"It doesn't do any harm to write; then when we go to see them they will know who you are."

"Are you telling every one about me?" The question came with a touch of anger.

"Why, yes, what else should I do? You have to tell something of your past, and how much better to have it known so that there will be no questioning. I assure you every one will be most considerate. Your story, with the legacy left you, has a touch of romance; and what a pretty name, too, 'Hertha,' Is it German?"

"Perhaps."

"Please excuse me," the Boston woman said as she moved apologetically toward the door, "I shouldn't have come in for I know you're tired of all our talk, but I had a new idea and I wanted you to hear it."

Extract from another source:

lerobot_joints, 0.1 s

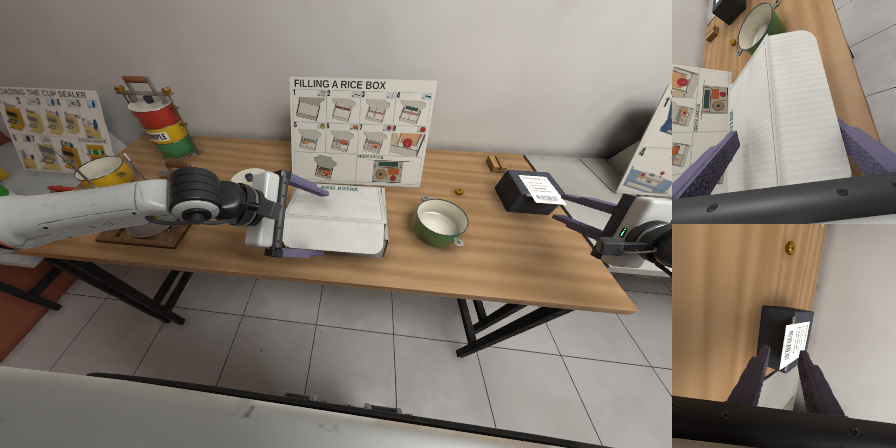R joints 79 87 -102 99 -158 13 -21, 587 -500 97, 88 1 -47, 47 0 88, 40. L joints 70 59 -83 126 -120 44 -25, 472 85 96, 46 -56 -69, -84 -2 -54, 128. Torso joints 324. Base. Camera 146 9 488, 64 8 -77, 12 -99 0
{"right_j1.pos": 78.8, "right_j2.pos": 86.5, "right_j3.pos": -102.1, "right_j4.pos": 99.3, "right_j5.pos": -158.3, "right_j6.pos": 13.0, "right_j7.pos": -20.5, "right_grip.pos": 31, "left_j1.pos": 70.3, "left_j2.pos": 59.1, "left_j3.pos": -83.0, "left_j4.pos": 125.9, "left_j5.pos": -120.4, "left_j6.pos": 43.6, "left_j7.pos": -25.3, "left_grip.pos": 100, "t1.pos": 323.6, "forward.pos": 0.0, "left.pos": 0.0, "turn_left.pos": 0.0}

She looked pleasant as she spoke and Hertha smiled back, but when the door was shut the girl threw herself face downward upon the bed. It was a new thought to her that people would know her story, and she resented it. It was partly to escape the story that she was leaving here, and now she was to be discussed and pointed at in Boston as the white girl who grew up among Negroes. Instead of escaping from her past it was to follow her into the land where she had expected to be free.

Another knock at the door. Hertha rose slowly, and without opening, called, "Who is it?"

"Jes' me, Miss Hertha."

She opened, to find the cook, Pomona, outside.

"Some one wantin' ter speak wid you, Miss Hertha."